Playback language: English

Index

Introduction

Understanding the relationship between material structure and properties is crucial for developing advanced functional materials. Crystallographic methods using scattering and diffraction have been essential, enabling ab initio determination of crystal structures. However, these methods are challenged by nanomaterials with limited long-range order, making ab initio structure determination impossible. Total scattering with PDF analysis has emerged as a valuable tool for characterizing nanomaterial structure, applicable to nanomaterials, disordered, and amorphous materials. Structure solution from PDF is generally limited to simple cases using Reverse Monte Carlo or LIGA. The need to propose reasonable starting models and refine parameters against data remains a bottleneck, especially for nanoparticles where significant structural changes occur. Automated methods like 'structure mining' and 'cluster mining' have been developed to address this, but these are computationally expensive and analyzing the resulting fits is challenging. This study introduces ML-MotEx, an explainable machine learning approach that addresses these computational and analytical limitations.

Literature Review

Recent advancements in automated structure determination methods, such as 'structure mining' and 'cluster mining', have been explored to overcome the challenge of finding suitable starting models for PDF analysis. These methods automate the generation and fitting of thousands of potential structure models, significantly expanding the search space. However, these brute-force approaches are computationally intensive and do not scale well with increasing model complexity. Furthermore, the analysis of the large number of models generated and their respective fits requires extensive manual inspection, introducing potential biases and making it challenging to identify the key structural features driving the fits. This paper aims to overcome these limitations by leveraging explainable machine learning.

Methodology

ML-MotEx employs a four-step process: 1) **Catalogue Generation:** A starting structure model is used to generate a large catalogue of candidate structural motifs by systematically removing atoms. 2) **Fitting:** Each candidate structure's PDF is computed and fitted to the experimental data using a fitting script (here, DiffPy-CMI). 3) **Machine Learning:** The fits (structures and Rwp values) are used to train a Gradient Boosting Decision Tree (GBDT) model using XGBoost. The GBDT learns to predict Rwp values based on the atomic structure model. 4) **SHAP Value Analysis:** SHAP values are calculated for each atom or structural feature, quantifying its importance for the fit quality. The magnitude of the SHAP value indicates importance, while the sign indicates whether the feature improves (negative) or worsens (positive) the fit. Atom contribution values and confidence factors are derived from SHAP values to aid interpretation. The algorithm's scalability is highlighted by comparing its computational time to brute-force methods. Structure permutation, a key aspect of the catalogue generation, involves randomly removing atoms from the starting model to create variations and considers atomic scattering power when selecting atoms for permutation. The distance threshold for removing non-permuted atoms is user-defined and based on expected bond lengths.

Key Findings

ML-MotEx was successfully applied to four examples: 1) **C60 Buckyball (Simulated Data):** The algorithm successfully identified the C60 structure, demonstrating its effectiveness in identifying the correct motif.
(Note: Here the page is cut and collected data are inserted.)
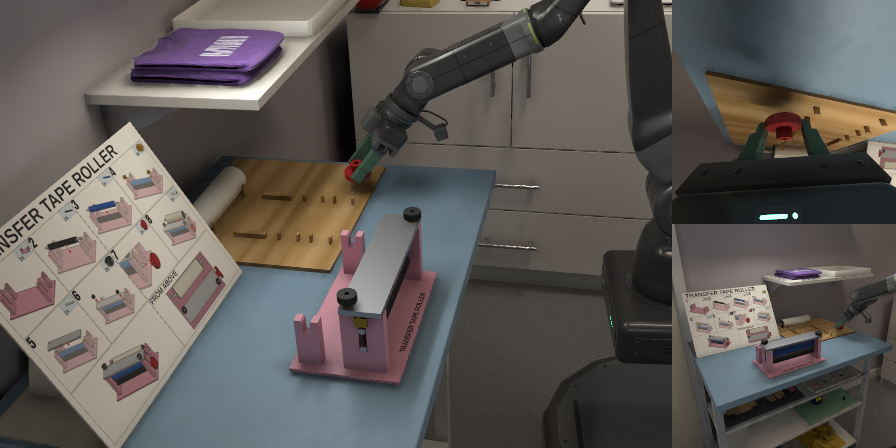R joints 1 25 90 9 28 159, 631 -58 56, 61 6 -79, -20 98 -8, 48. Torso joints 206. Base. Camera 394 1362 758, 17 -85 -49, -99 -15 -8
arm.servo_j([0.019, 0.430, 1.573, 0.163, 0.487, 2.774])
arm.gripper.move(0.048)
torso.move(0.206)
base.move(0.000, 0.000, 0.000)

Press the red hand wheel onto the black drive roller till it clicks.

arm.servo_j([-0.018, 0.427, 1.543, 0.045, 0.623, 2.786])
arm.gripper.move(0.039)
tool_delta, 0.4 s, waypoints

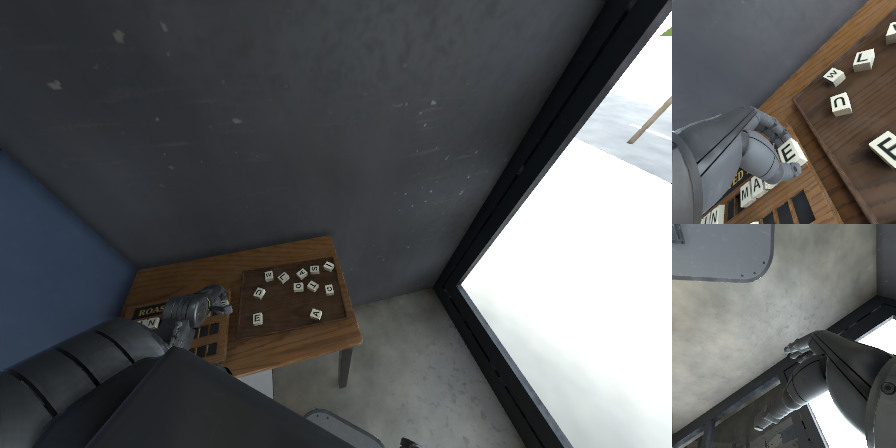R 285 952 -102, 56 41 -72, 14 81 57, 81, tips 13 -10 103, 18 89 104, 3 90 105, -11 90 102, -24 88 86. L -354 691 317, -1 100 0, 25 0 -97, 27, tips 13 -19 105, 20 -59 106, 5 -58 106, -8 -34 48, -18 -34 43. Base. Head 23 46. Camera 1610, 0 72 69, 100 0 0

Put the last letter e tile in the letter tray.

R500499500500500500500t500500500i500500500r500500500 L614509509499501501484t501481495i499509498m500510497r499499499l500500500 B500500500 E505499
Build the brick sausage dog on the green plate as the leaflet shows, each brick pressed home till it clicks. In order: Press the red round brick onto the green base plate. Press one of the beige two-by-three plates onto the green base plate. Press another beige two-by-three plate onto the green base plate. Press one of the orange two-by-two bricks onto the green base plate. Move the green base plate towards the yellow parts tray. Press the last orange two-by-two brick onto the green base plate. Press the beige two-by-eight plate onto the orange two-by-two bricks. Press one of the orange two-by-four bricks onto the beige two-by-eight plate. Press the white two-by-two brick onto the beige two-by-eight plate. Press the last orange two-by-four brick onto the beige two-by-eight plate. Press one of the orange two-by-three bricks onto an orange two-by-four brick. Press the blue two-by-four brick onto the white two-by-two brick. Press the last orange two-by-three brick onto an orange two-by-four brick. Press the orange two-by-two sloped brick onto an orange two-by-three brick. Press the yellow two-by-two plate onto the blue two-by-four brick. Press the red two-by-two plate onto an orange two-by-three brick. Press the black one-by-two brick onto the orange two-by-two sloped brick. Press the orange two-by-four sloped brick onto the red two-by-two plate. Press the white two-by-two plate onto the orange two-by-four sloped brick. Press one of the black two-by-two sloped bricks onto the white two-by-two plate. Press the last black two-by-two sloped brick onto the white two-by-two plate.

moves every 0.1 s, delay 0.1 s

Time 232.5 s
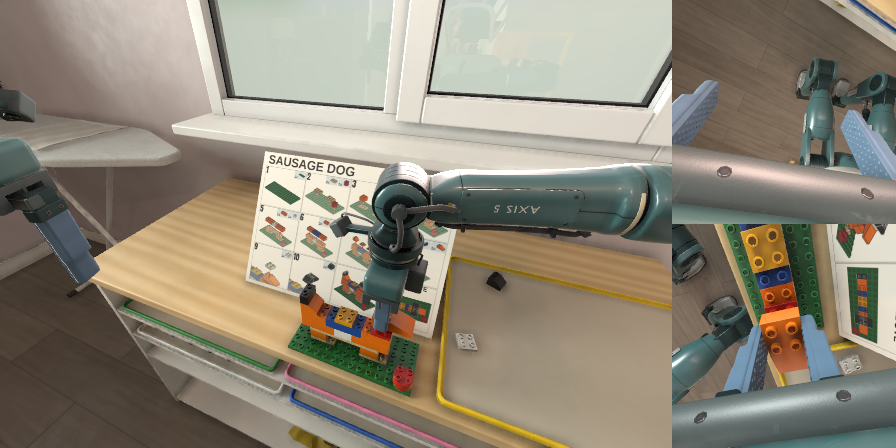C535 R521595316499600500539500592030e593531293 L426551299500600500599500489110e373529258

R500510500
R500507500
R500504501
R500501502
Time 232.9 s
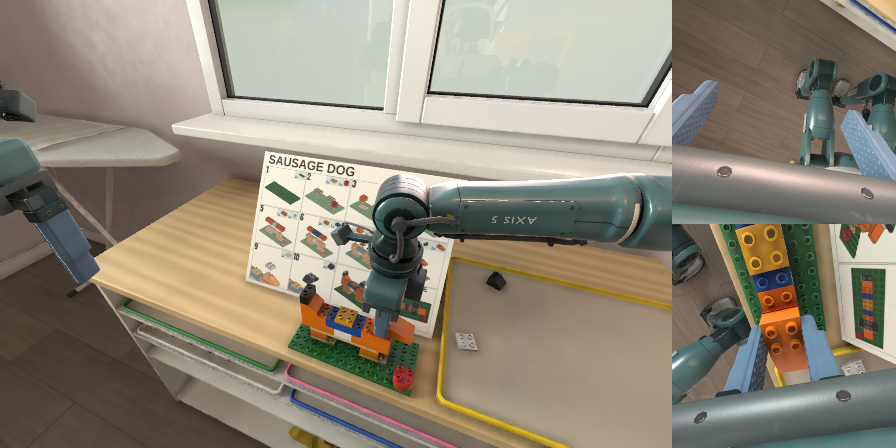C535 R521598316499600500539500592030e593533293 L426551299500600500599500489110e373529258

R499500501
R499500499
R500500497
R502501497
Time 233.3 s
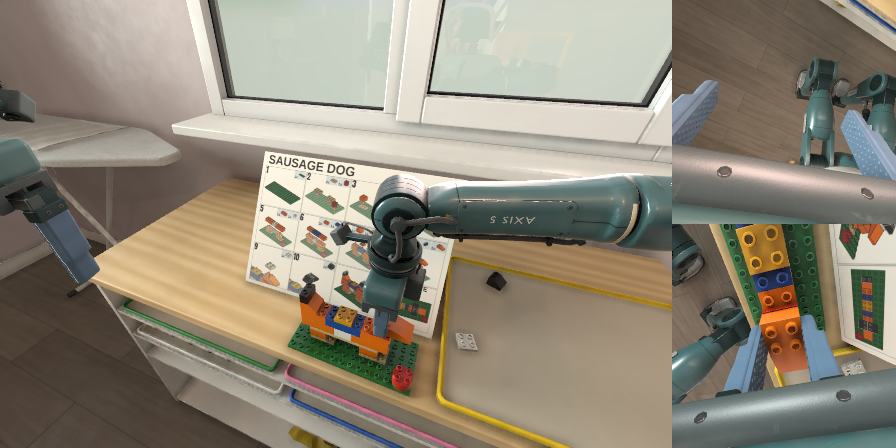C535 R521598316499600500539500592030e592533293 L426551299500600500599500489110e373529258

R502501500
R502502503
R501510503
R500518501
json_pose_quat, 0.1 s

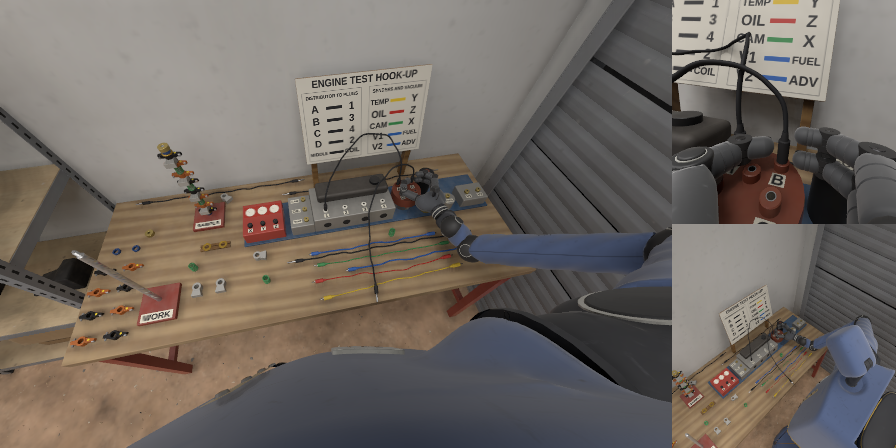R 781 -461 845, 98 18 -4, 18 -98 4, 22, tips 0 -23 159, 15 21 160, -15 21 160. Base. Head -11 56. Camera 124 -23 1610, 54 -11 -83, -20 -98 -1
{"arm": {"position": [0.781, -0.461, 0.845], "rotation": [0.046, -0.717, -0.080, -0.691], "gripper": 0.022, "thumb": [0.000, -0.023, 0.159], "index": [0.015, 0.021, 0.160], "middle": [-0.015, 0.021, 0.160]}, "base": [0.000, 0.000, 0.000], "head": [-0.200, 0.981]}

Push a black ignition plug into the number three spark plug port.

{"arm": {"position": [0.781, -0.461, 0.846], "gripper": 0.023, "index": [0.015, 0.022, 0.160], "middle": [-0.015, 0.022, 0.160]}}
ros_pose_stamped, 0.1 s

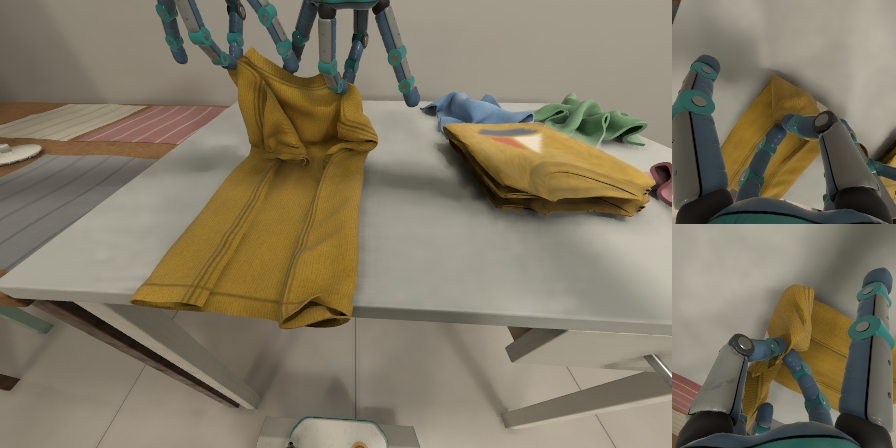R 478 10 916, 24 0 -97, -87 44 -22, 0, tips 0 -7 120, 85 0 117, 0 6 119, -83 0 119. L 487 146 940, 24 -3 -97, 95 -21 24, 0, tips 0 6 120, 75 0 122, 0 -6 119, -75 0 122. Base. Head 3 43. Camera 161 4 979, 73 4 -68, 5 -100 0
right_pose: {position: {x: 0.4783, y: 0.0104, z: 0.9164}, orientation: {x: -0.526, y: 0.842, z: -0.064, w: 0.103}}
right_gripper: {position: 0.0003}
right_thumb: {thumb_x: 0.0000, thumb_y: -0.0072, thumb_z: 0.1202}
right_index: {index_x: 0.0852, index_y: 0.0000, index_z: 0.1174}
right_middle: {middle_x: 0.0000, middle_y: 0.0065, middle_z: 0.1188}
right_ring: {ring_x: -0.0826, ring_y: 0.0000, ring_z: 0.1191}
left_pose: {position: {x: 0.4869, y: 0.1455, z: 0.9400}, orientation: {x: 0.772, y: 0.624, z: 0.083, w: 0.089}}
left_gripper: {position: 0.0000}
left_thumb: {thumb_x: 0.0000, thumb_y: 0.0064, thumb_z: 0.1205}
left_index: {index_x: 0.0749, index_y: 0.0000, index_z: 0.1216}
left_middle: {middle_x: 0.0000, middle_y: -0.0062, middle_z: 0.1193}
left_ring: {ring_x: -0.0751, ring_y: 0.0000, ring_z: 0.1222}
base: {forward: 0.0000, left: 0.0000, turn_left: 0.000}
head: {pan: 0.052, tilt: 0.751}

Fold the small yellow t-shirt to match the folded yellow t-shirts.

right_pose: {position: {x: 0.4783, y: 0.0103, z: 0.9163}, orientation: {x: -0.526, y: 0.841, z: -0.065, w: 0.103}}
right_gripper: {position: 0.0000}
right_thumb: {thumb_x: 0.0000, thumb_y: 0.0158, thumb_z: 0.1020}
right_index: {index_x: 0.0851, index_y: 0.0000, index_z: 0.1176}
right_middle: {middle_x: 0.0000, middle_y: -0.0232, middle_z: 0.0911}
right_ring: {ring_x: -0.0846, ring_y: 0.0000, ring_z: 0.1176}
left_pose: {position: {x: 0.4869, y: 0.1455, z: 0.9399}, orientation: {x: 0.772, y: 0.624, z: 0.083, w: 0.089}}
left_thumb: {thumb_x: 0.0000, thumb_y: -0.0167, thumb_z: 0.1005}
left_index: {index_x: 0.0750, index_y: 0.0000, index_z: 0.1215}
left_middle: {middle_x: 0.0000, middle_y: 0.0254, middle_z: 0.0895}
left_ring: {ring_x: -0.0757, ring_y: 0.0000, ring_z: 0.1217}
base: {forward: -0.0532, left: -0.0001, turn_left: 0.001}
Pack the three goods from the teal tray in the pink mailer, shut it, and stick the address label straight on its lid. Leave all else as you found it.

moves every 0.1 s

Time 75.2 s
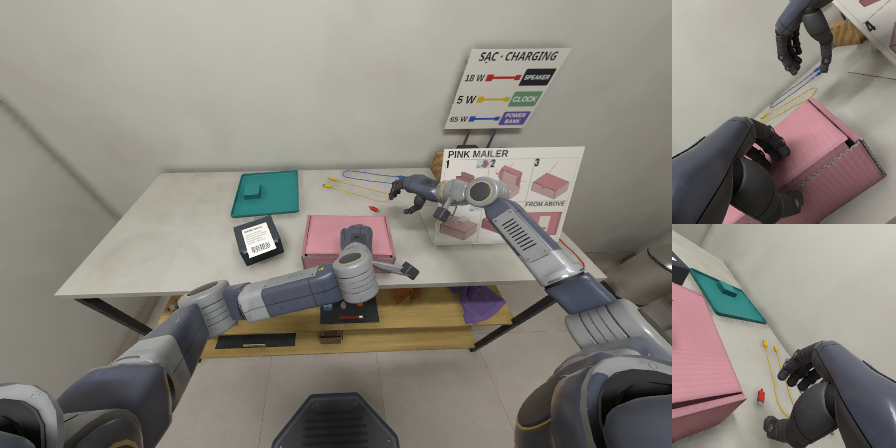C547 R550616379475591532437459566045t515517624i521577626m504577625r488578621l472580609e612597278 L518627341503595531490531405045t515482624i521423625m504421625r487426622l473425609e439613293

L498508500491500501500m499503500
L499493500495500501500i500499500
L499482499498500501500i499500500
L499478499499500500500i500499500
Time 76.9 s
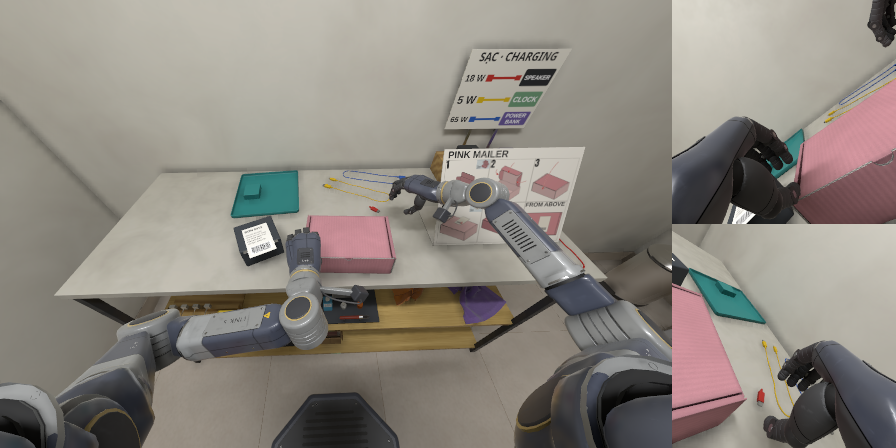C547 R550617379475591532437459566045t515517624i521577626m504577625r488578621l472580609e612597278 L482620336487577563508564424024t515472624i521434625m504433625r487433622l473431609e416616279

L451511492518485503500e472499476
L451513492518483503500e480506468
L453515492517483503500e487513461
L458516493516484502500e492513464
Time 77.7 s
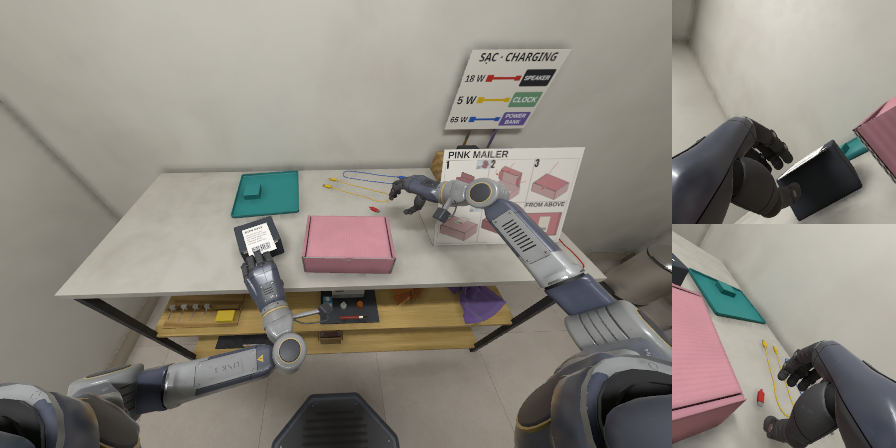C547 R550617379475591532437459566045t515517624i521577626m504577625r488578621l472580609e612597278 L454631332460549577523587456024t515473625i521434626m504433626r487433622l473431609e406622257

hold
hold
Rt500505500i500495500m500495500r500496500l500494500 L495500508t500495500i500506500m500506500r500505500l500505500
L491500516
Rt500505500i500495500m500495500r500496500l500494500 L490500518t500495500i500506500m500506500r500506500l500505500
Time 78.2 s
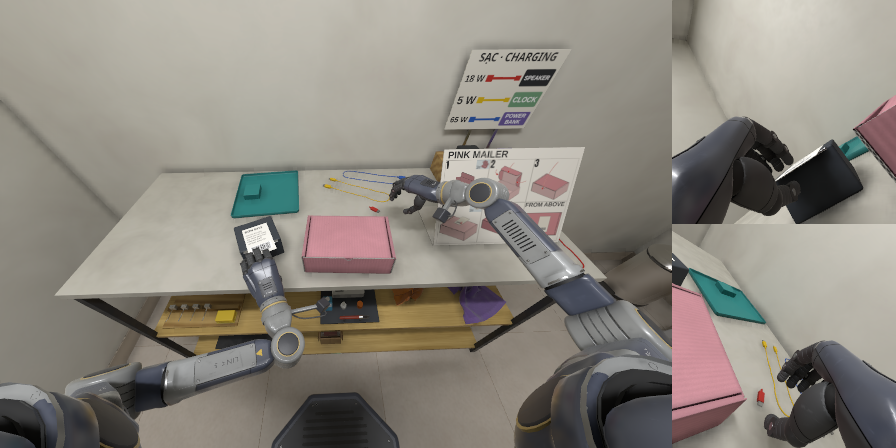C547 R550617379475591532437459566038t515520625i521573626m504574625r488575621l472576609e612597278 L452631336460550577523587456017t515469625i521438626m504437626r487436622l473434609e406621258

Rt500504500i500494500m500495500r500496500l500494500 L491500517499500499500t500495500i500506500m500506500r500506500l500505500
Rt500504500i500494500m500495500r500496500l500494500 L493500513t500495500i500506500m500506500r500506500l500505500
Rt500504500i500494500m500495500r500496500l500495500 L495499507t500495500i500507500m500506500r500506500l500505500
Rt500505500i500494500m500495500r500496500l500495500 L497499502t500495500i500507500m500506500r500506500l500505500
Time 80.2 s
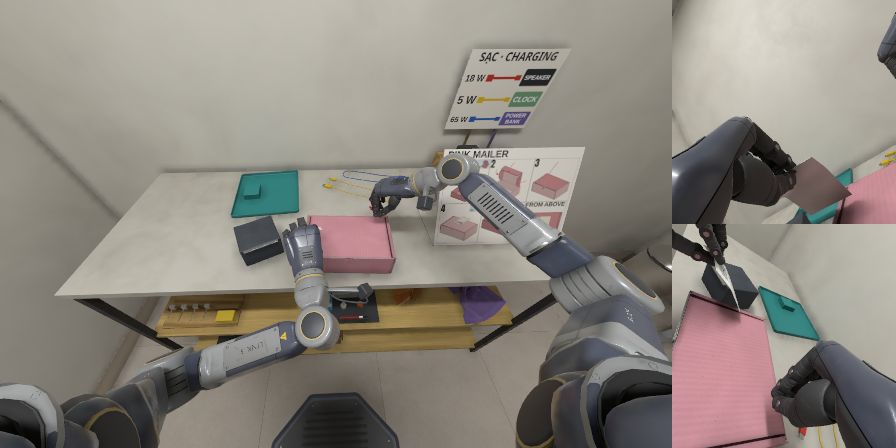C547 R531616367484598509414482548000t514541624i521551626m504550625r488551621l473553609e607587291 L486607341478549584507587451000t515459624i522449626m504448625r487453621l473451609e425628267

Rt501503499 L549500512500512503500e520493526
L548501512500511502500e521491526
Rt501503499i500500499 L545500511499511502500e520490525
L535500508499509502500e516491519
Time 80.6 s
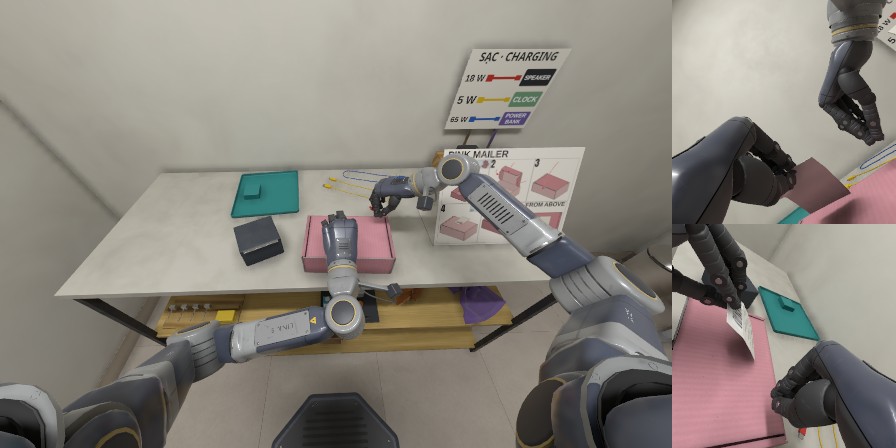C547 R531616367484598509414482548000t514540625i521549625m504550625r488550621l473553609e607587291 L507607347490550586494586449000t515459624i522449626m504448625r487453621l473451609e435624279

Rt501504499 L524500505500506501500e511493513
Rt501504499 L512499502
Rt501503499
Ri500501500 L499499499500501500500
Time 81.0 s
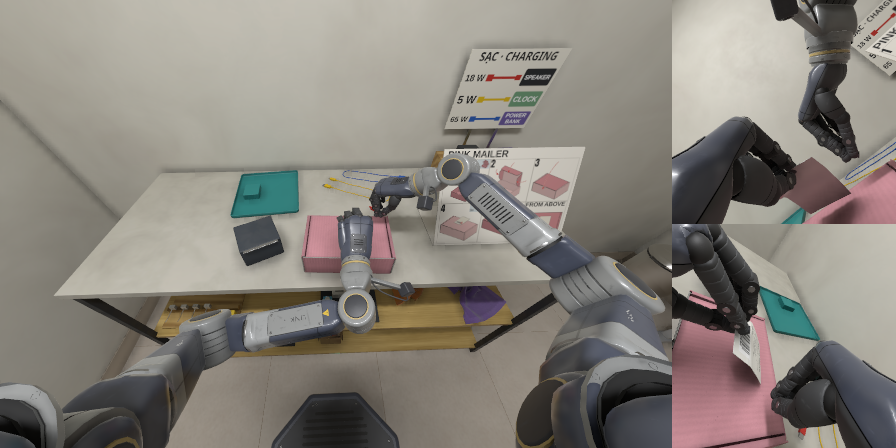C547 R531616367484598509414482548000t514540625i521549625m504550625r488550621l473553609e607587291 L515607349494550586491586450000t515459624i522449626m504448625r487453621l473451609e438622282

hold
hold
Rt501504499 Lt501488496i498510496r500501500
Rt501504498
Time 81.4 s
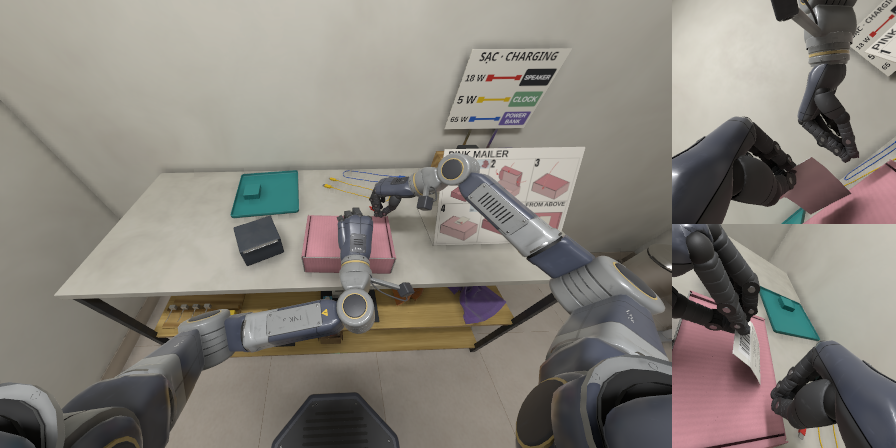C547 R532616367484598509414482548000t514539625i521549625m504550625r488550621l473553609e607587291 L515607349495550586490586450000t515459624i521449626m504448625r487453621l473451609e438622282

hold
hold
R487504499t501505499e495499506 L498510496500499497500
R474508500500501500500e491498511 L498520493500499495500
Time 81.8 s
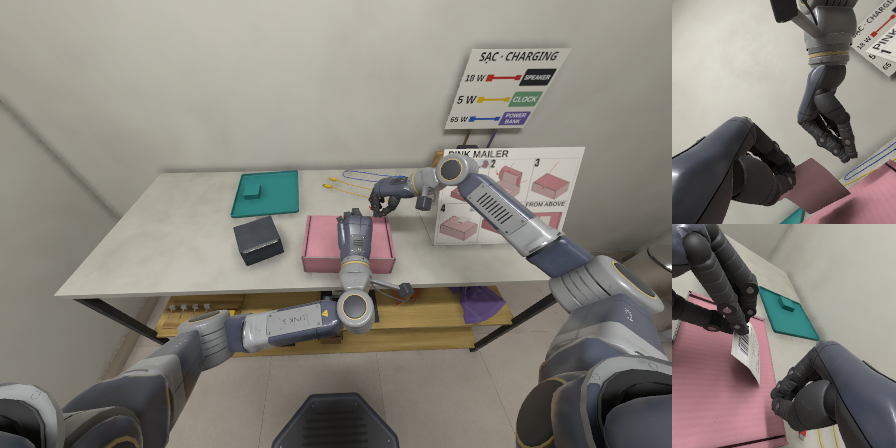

SHAP analysis showed the number of atoms as the most important feature, and individual atom contribution values accurately highlighted the atoms comprising the C60 structure. 2) **Disordered Molybdenum Oxides (Experimental Data):** ML-MotEx successfully reproduced the finding of a 'triad' motif, composed of three edge-sharing MoO6 octahedra, from previous brute-force analysis, but more efficiently and with quantitative analysis using SHAP values. 3) **Keggin Clusters in Solution (Experimental Data):** Using four different starting models containing the α-Keggin cluster motif, ML-MotEx consistently identified the key structural motif. Minor variations were observed depending on the starting model complexity, highlighting some sensitivity to the initial model. The scalability of ML-MotEx is evident by the comparison to the computational time of brute-force methods. 4) **Bi38O45 Cluster (Experimental Data & Cookie-cutter Approach):** A 'cookie-cutter' strategy was used for generating the structure catalogue, demonstrating the adaptability of ML-MotEx. The results demonstrated the reproducibility and robustness of the ML-MotEx method, even with different starting models containing the target structural motif.

Discussion

ML-MotEx offers a significant advance over traditional PDF analysis by providing a quantitative measure of each atom's contribution to the overall fit quality, unlike traditional methods that only assess the overall fit of the entire model. The use of explainable ML allows for a more comprehensive understanding of the structural features contributing to the goodness-of-fit. The method's speed and scalability greatly exceed brute-force approaches, enabling the analysis of larger and more complex systems, including time-resolved experiments. Although ML-MotEx requires a starting model containing the target motif, the results show its robustness and ability to extract the correct motif even with varied starting models. The confidence factor helps assess the reliability of the identified motifs. The method's potential for integration with other structural screening tools like structureMining is suggested. The limitation of requiring a starting model that contains the target motif is mitigated by the use of chemical/structural intuition, commonly utilized within the chemistry community. The overall method allows for faster, more unbiased, and insightful analysis of PDF data compared to traditional approaches.

Conclusion

This work introduces ML-MotEx, a novel method leveraging explainable machine learning to extract structural motifs from PDF data. The method successfully identifies key structural features in various nanostructured materials, exceeding the computational efficiency and providing better interpretability than traditional brute-force approaches. Future directions include extending the method to other scattering techniques and integrating it with automated structure prediction tools. The method's speed and scalability suggest it will be a valuable tool for analyzing time-resolved scattering data and characterizing complex nanomaterials.

Limitations

While ML-MotEx significantly improves the efficiency and interpretability of PDF analysis, some limitations exist. The method requires a starting model that contains the target motif, which necessitates some prior chemical/structural knowledge. While the confidence factor helps assess the reliability of results, mislabelled atoms can sometimes occur in complex starting models. Furthermore, the current implementation is tailored to PDF data, though adapting the method to other techniques is a promising future direction.

Related Publications

Explore these studies to deepen your understanding of the subject.

Computer Science

Reliability of Supervised Machine Learning Using Synthetic Data in Health Care: Model to Preserve Privacy for Data Sharing

D. Rankin, M. Black, et al.

Medicine and Health

Improved metabolomic data-based prediction of depressive symptoms using nonlinear machine learning with feature selection

Y. Takahashi, M. Ueki, et al.

Medicine and Health

Predictive model of castration resistance in advanced prostate cancer by machine learning using genetic and clinical data: KYUCOG-1401-A study

M. Shiota, S. Nemoto, et al.

Engineering and Technology

Identifying degradation patterns of lithium ion batteries from impedance spectroscopy using machine learning

Y. Zhang, Q. Tang, et al.

Listen, Learn & Level Up

Over 10,000 hours of research content in 25+ fields, available in 12+ languages.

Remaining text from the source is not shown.